Non-ordered nominal attributes can be recoded using which coding scheme?

Explanation:
When a variable is nominal with no natural order, you want to represent each category by a simple on/off signal rather than a numeric value that could imply ranking. Dummy coding does precisely this by turning the categories into binary indicators. For a variable with k categories, you create k–1 binary features (one category serves as the baseline). Each feature marks whether an observation belongs to that category, with zeros otherwise. This keeps the data purely categorical in effect—no order is suggested—and it works well with regression and many machine learning models because it avoids implying any magnitude or ranking among categories. One-hot encoding is essentially the same idea in practice, just described from a slightly different angle, and both avoid ordinal misinterpretation. Label encoding, by assigning integers to categories, can mislead models into thinking there is an meaningful order. Binary coding uses binary representations of category labels and can also encode artificial ordinality. So for non-ordered nominal attributes, dummy coding is the appropriate approach.

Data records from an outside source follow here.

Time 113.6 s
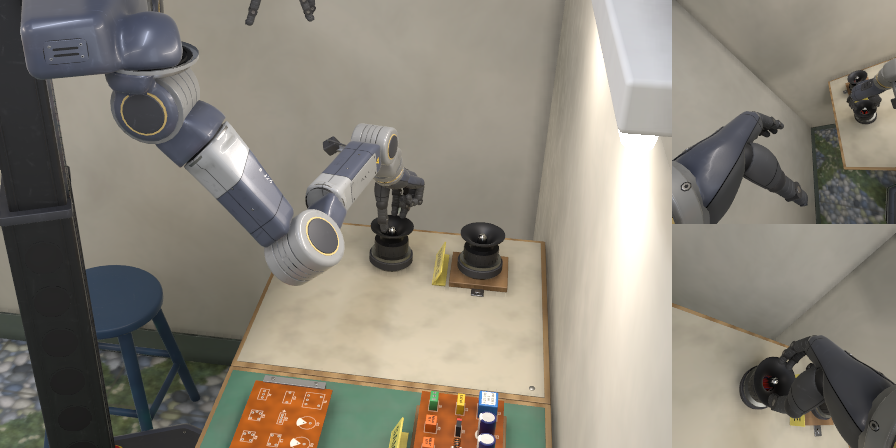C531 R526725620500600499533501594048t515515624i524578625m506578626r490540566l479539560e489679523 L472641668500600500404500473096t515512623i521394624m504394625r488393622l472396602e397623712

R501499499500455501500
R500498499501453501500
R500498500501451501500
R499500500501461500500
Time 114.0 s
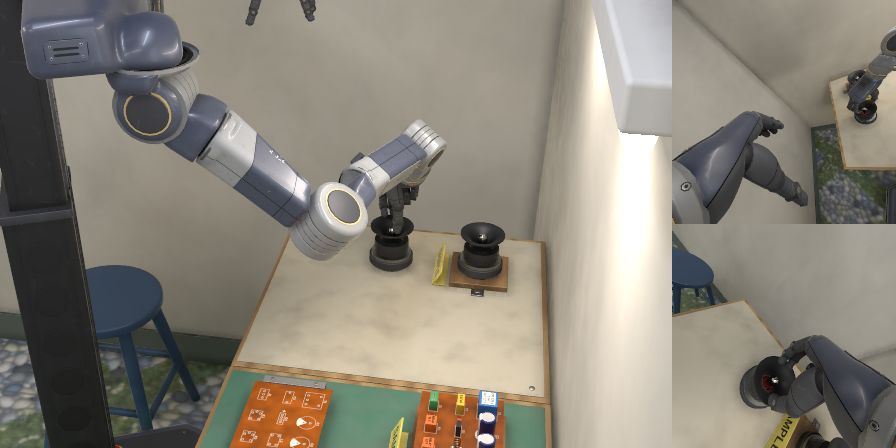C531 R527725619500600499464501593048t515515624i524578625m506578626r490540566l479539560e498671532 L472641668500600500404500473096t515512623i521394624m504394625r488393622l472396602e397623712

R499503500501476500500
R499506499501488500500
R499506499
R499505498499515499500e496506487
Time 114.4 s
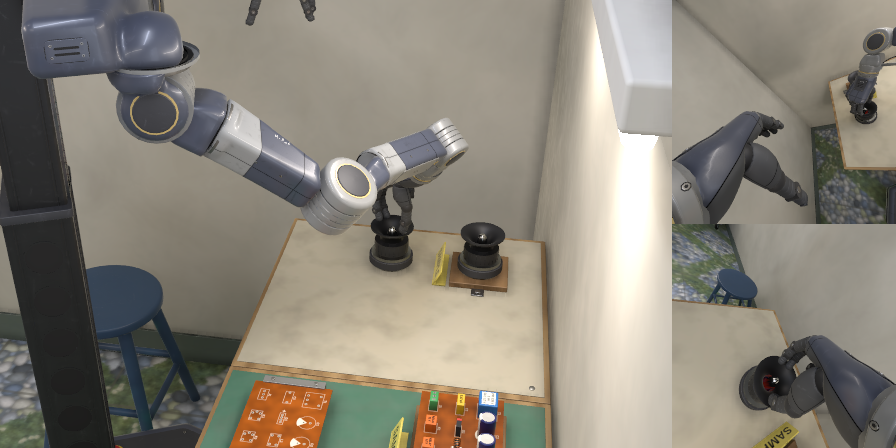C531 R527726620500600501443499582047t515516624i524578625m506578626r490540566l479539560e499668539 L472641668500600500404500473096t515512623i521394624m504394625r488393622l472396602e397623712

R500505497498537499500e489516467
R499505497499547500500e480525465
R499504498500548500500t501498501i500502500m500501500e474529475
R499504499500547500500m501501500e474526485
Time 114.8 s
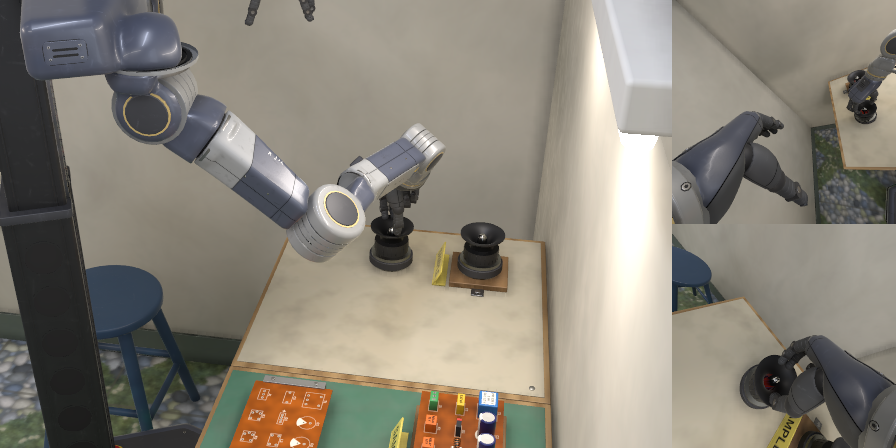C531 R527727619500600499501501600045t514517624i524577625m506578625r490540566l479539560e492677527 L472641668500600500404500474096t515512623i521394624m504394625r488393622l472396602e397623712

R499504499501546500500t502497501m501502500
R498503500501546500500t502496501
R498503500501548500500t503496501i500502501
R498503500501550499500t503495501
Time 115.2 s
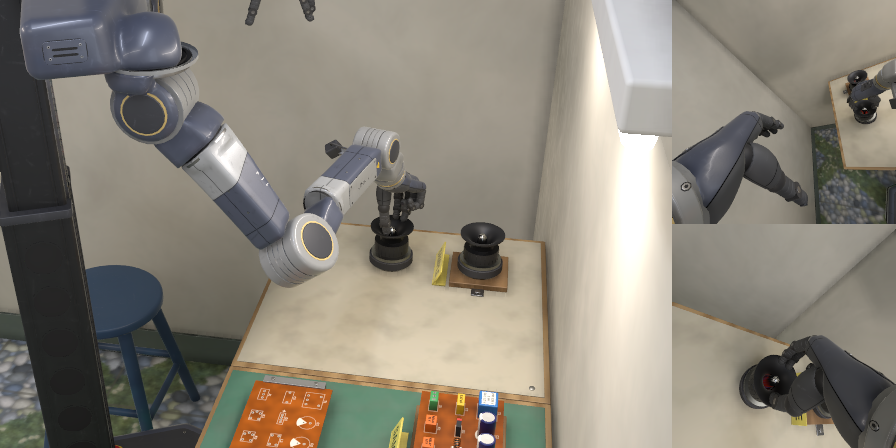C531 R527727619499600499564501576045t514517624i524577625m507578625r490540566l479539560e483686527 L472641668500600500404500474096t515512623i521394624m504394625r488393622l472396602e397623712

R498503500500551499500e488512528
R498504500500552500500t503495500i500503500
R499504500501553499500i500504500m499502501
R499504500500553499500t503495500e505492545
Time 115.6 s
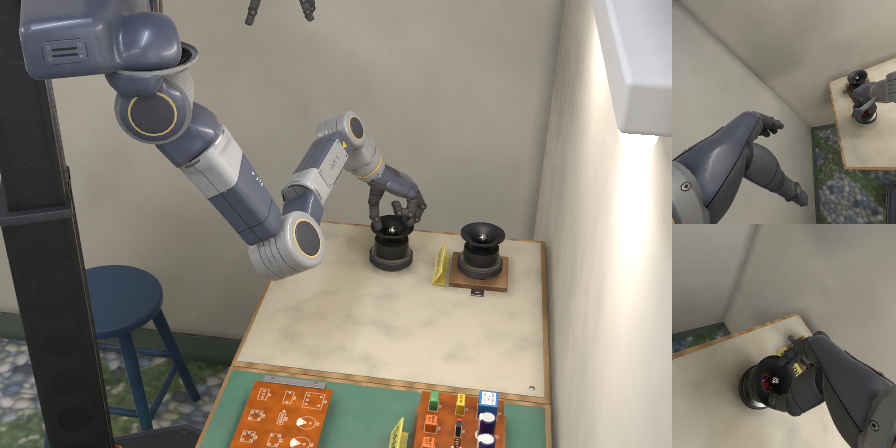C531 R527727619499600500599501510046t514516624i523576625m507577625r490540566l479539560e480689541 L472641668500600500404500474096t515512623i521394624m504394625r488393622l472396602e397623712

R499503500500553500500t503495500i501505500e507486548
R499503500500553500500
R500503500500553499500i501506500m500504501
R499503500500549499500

When a variable is nominal with no natural order, you want to represent each category by a simple on/off signal rather than a numeric value that could imply ranking. Dummy coding does precisely this by turning the categories into binary indicators. For a variable with k categories, you create k–1 binary features (one category serves as the baseline). Each feature marks whether an observation belongs to that category, with zeros otherwise. This keeps the data purely categorical in effect—no order is suggested—and it works well with regression and many machine learning models because it avoids implying any magnitude or ranking among categories.

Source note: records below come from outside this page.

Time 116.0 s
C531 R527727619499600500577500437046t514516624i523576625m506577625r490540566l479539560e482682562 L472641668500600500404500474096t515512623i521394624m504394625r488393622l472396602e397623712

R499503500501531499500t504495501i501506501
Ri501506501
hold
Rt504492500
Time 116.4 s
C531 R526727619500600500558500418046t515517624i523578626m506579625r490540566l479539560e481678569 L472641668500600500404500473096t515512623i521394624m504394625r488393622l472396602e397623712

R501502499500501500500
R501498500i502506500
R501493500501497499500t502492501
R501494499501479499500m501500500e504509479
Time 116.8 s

One-hot encoding is essentially the same idea in practice, just described from a slightly different angle, and both avoid ordinal misinterpretation. Label encoding, by assigning integers to categories, can mislead models into thinking there is an meaningful order. Binary coding uses binary representations of category labels and can also encode artificial ordinality. So for non-ordered nominal attributes, dummy coding is the appropriate approach.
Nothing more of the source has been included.